A History of Brooklyn Bridge Park
Page 17
“What we didn’t understand at the time,” confides Witty, “is that the Port Authority needed us as much as we needed them. They wanted the same things that we did.”44
As a part of the methodology for the Master Plan, Witty and the other LDC board members decided to face the debates and disagreements within the community head on, proposing a series of borough-wide public planning sessions (or “charrettes”) that would allow everyone with an opinion about the park and its relationship to the adjacent neighborhoods to contribute feedback to be used in the creation of the Master Plan.
“We really had to figure out how to create a plan that all these different people could support,” says Witty, “that was viable and not some pie-in-the-sky daydream, something that could actually be built and that was financially possible.
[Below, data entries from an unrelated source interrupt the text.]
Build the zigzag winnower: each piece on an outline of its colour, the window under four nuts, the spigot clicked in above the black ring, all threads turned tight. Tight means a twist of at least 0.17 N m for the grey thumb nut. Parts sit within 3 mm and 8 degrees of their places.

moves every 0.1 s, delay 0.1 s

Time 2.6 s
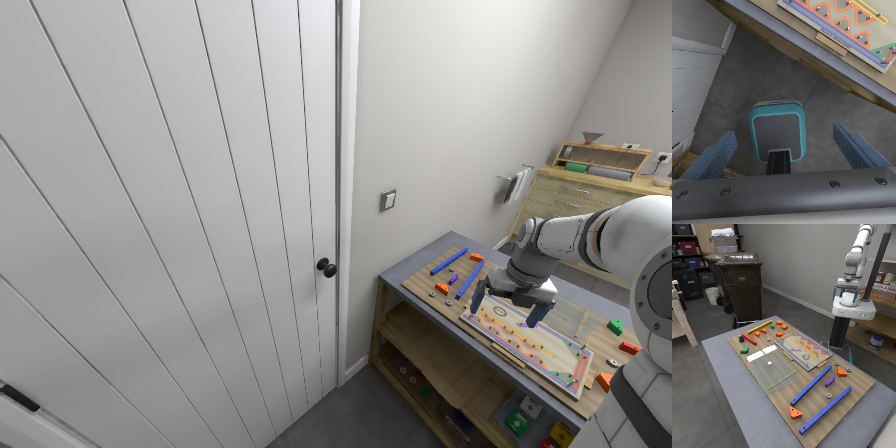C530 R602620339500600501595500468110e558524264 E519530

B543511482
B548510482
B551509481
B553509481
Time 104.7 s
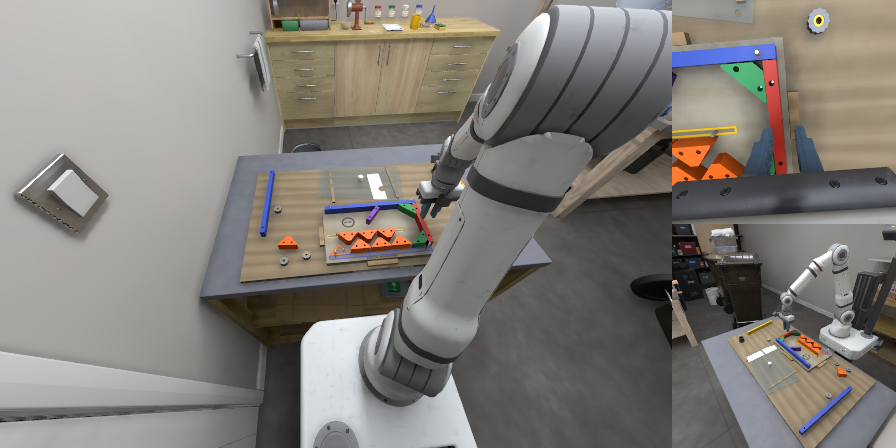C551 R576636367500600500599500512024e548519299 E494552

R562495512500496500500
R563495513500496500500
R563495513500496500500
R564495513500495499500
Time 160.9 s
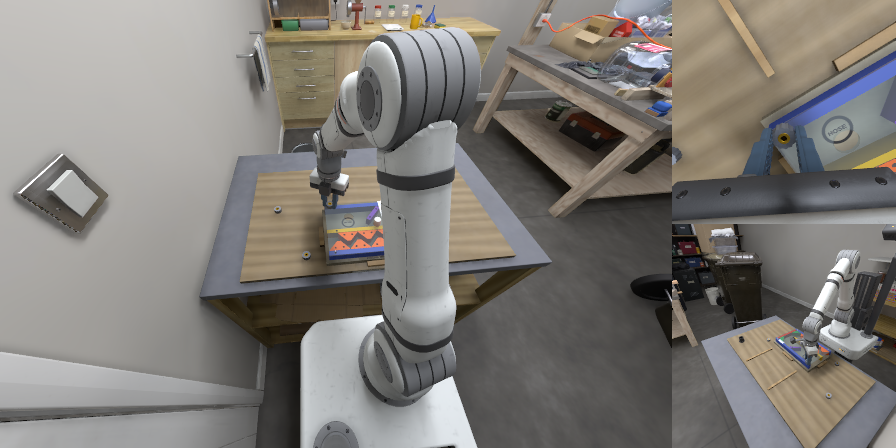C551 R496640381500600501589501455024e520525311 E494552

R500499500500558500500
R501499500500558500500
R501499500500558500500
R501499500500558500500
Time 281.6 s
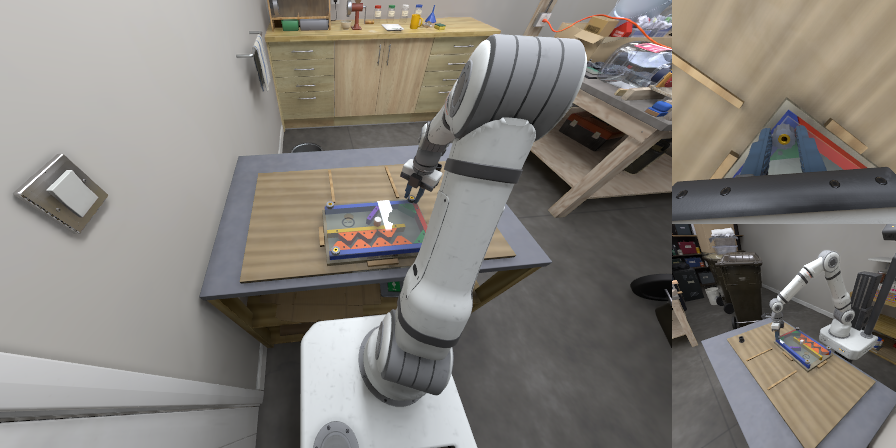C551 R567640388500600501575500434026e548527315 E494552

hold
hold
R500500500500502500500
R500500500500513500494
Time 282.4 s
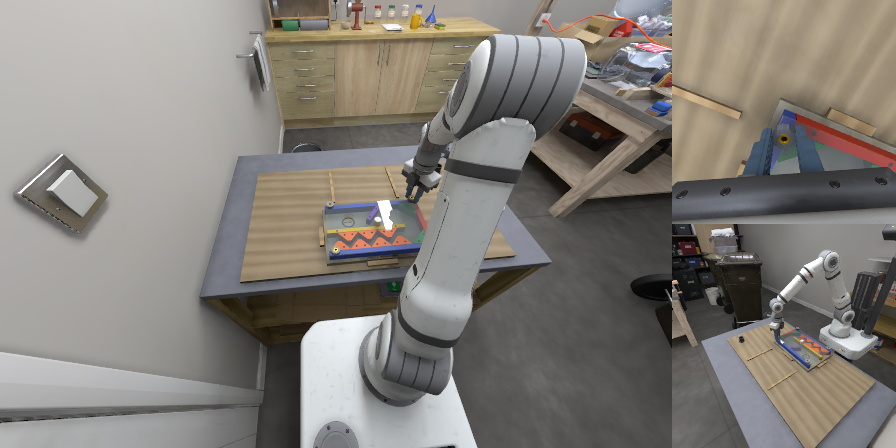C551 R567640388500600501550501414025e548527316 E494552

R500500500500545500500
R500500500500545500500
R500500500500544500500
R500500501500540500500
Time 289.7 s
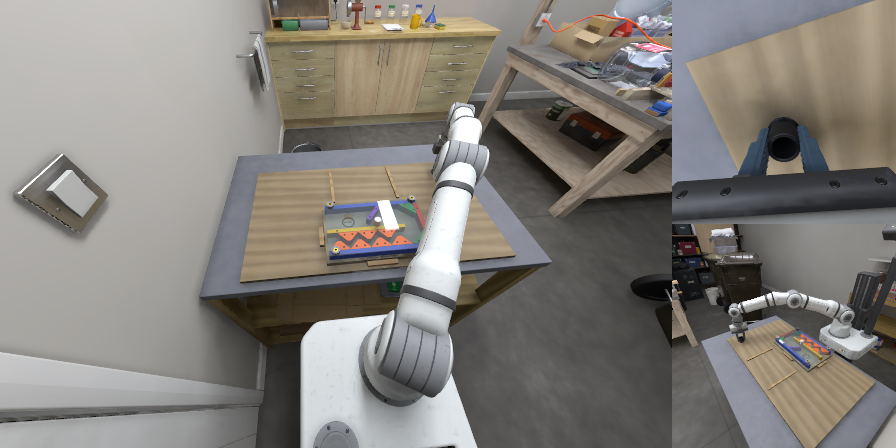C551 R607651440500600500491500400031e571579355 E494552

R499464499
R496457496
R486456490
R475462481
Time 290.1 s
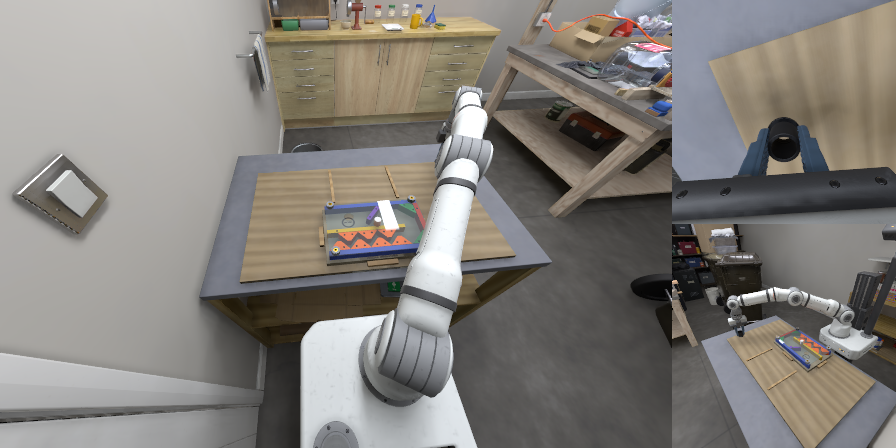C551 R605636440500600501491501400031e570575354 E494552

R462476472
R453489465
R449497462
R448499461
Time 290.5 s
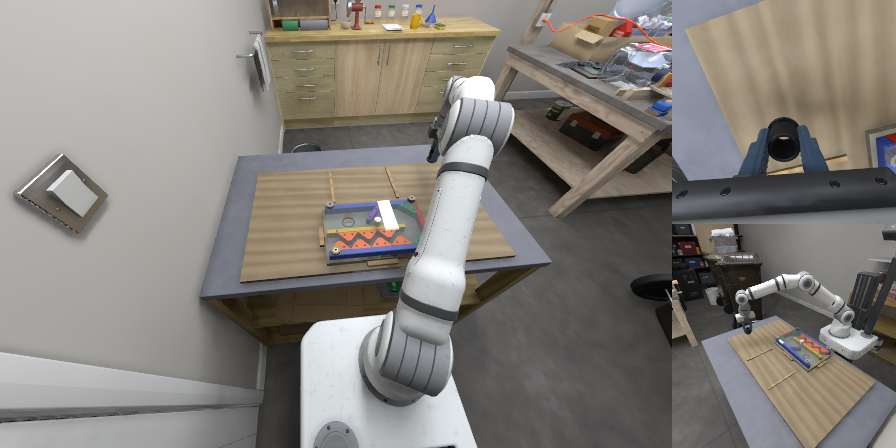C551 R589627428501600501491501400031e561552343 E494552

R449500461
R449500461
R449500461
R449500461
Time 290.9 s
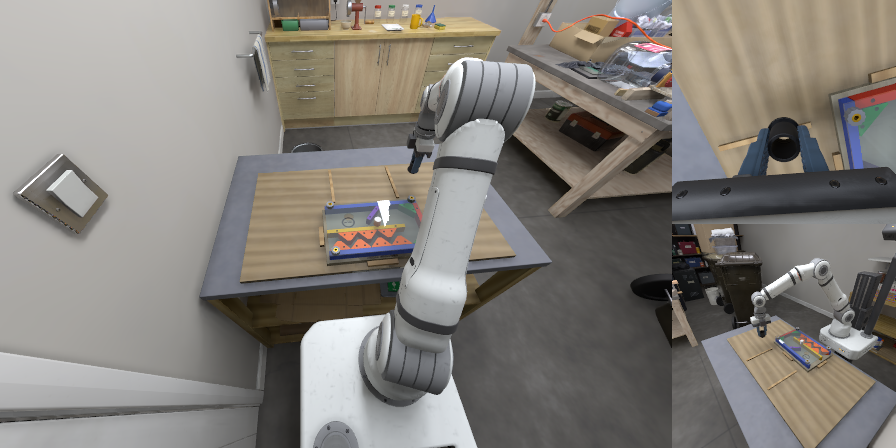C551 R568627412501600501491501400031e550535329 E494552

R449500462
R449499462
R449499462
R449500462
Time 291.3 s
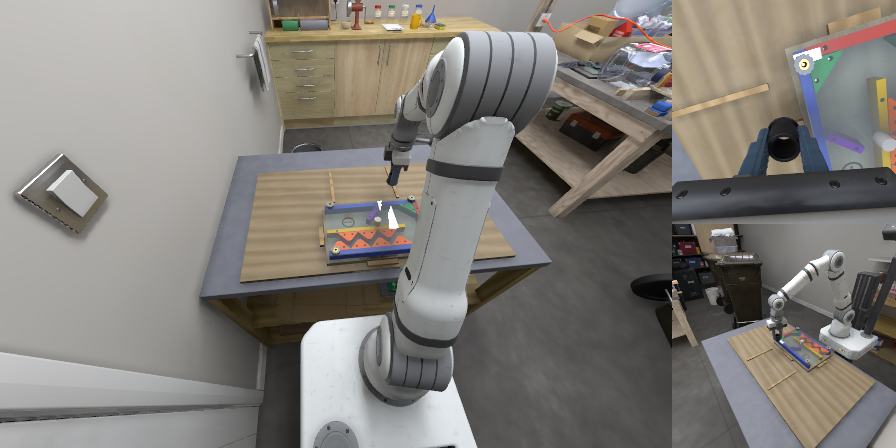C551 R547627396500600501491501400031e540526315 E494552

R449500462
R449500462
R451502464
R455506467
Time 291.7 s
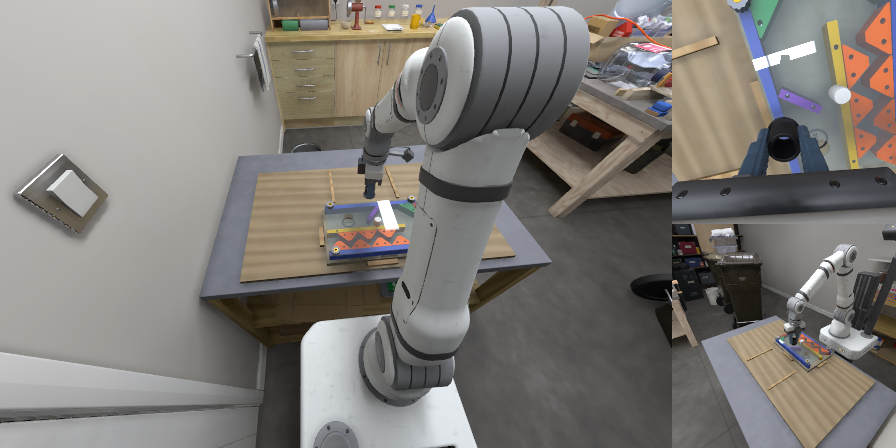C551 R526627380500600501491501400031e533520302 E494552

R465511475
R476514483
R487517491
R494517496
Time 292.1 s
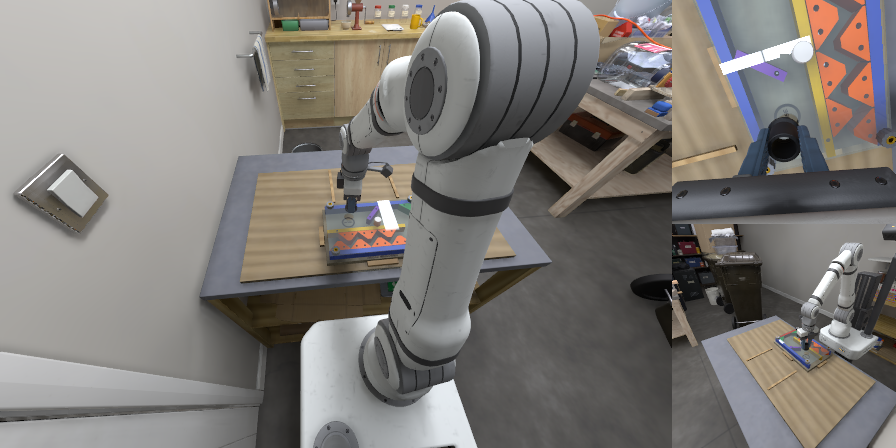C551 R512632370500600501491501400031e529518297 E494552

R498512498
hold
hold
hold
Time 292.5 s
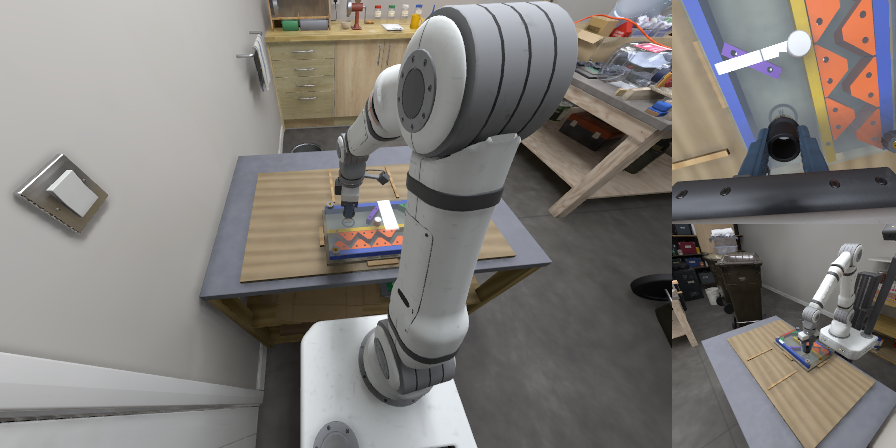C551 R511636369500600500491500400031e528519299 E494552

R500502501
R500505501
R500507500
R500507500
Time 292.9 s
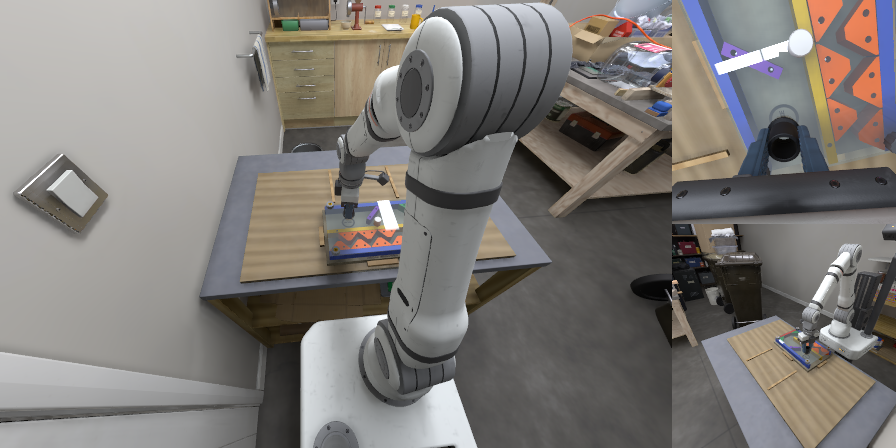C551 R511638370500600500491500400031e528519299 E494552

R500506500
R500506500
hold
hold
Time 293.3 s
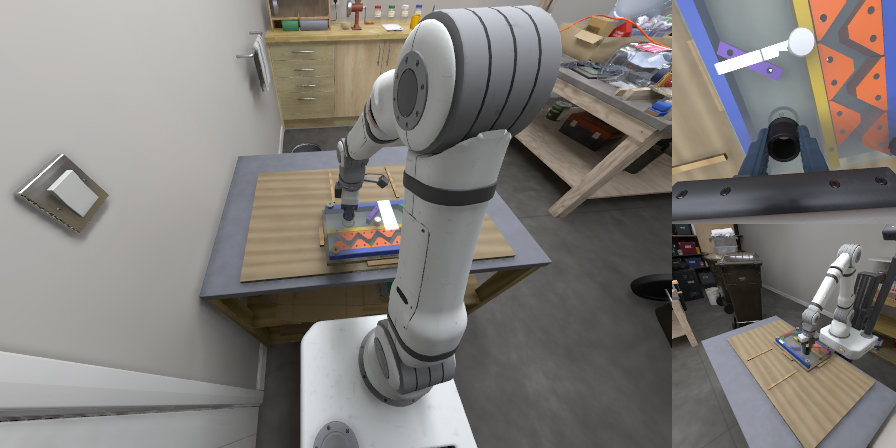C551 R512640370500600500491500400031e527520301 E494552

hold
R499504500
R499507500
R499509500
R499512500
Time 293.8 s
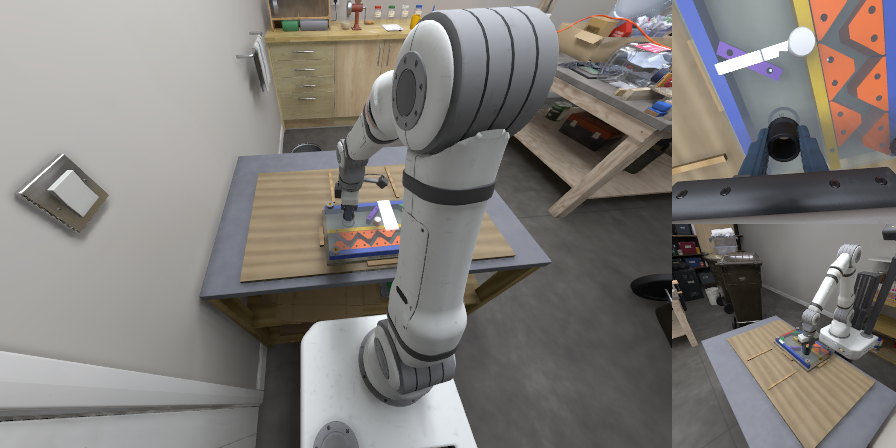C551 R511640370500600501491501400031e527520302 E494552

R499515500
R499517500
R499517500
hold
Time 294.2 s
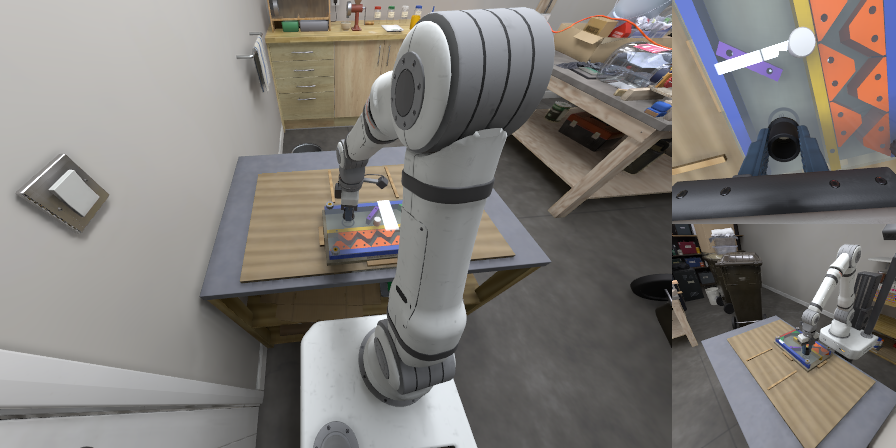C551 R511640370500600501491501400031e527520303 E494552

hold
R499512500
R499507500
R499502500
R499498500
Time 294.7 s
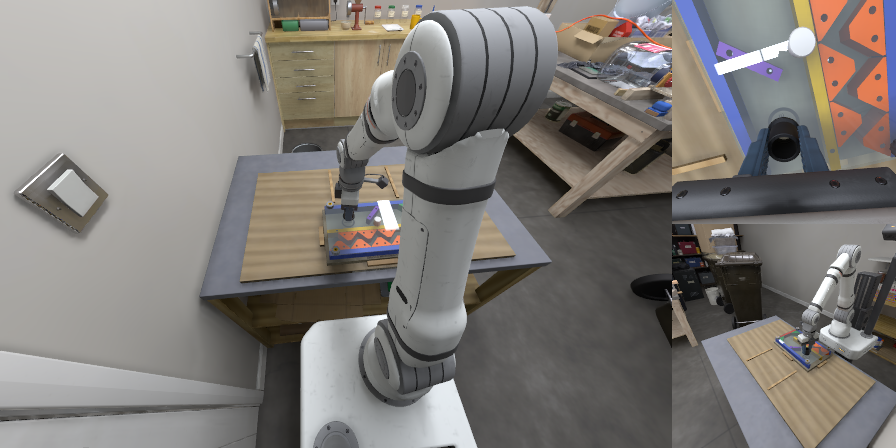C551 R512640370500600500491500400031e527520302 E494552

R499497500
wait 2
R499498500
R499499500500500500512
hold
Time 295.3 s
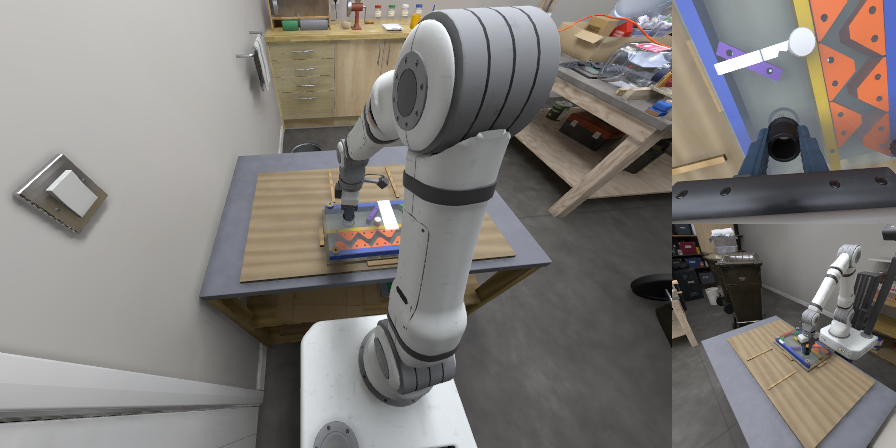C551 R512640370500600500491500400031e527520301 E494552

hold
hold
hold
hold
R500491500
Our challenge was, ‘How do you do that?’ And the idea that we came up with and executed was the idea of a unique public planning process for the park that really brought in people from every walk of life, from every neighborhood and the business community, the community boards, everyone who cared about this, with hundreds and hundreds of people sitting around.”45
The public charrettes, which were conducted over a two-year period in dozens of neighborhoods throughout the borough, became the first cooperative activity between the Coalition and the LDC. “The LDC and the Coalition worked collaboratively together to bring the community out,” Coalition board member Dick Dadey recalls of the early interactions between the two groups. “And, you know, there were differences of opinion, but I think you just needed to mention the park, and people showed up. And what was interesting was that when the initial meetings were taking place and people would go back into the neighborhood and talk about what had happened, it would excite others, and others then would come and want to be a part of it. Others would come to see what was happening. And so it grew through word of mouth.”46
“When parks had been built in the past, there really wasn’t a public dialogue to determine what people wanted. It was just something that happened,” says architect Matt Urbanski, a member of the Michael Van Valkenburgh design team that led landscape design for the HR&A design team. “But this park from the beginning was going to be about a public dialogue, based on the public interest in making this space. The challenge was in creating a forum and a means of talking to everyone, bringing people together, conveying what are the possibilities and also trying to find out from people what they thought were the possibilities. That was a big challenge.”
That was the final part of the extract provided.